The story gets more complicated as Franklin is clandestinely contacted by a member of the Rejectionists who urge him not to testify at the hearing. Rejectionists are d-humans who believe they have scientific proof that genetically enhancing humans erases their ability to commune with God, that becoming genetically enhanced, erases the human soul.
Yusef educates Franklin on several laws and treaties which have passed in the last century that Franklin, in his isolated community knows nothing about. He also tells Franklin that the d-humans don’t intend to allow primals to die out gradually in the next several generations, but intend to make them immediately sterile via Isotope 919. In one generation, primals will cease to exist. Though Franklin chooses to testify, Yusef remains in contact with him, continuing to educate him, wooing him to the Rejectionist point of view.

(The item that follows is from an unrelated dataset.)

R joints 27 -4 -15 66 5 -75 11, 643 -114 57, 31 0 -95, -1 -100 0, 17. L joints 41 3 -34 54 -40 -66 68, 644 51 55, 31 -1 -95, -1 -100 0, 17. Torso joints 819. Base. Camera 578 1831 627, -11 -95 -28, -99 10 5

At a low point in the trial, when Franklin is feeling there’s no hope, Yusef gives Franklin the means to make a point: he provides him with a nuclear device and urges him to detonate it in order to save the human race.
Lent creates a plausible story, skillfully setting up the case for each side of the argument. I found myself agreeing at turns, first with the primals, then with the d-humans, and back again as the courtroom drama unfolded.
His vision of the future is both exciting and unnerving. Genetic enhancement allows children to grow up disease free, intelligent and beautiful. The genes of the famous athletes, writers, and geniuses are for sale allowing parents to choose specific traits for their offspring. People can take ‘virtual-fieldtrips’ using technology so advanced, you can see, feel, taste, hear and experience any place as if you are there…yet remain comfortably seated in your easy chair. But in the future your honesty is in question: courtrooms are equipped with neurographic witness chairs capable of determining if you lie, and alerting all spectators in the courtroom immediately when a neurographic incident takes place.
My only gripe with the novel is the largely unnecessary Chapter 11, which is a long history of Franklin and his wife Sarah. We don’t need to know about the first time they made love or how they met as children. It’s enough to know, when the story opens, that Sarah is long dead and Franklin still mourns her. The chapter spends significant time on her death, making the point that Sarah died because primals lack adequate healthcare for advanced diseases. Sarah died of ovarian cancer, untreatable because as d-human health is imperviable to such a disease, there are no longer facilities to treat it. Sarah and Franklin needed to apply to the CHD–the Center for Historic Diseases–in order to find help. The treatment would have cost more than they could have afforded and so Sarah died.
I don’t find it plausible that the medical community would relegate the means to treat a disease to a museum just because most people don’t suffer from it anymore. As our ability to treat new illnesses is often built on the knowledge of treating former ailments, it doesn’t make sense to me that such knowledge would be abandoned. Though cases are few and far between, we still have the ready means to treat scurvy, polio and the bubonic plague today.
Nonetheless, Requiem of the Human Soul is a fascinating read, dropping us into Franklin’s mind and immediately into the heart of the matter right from the very beginning.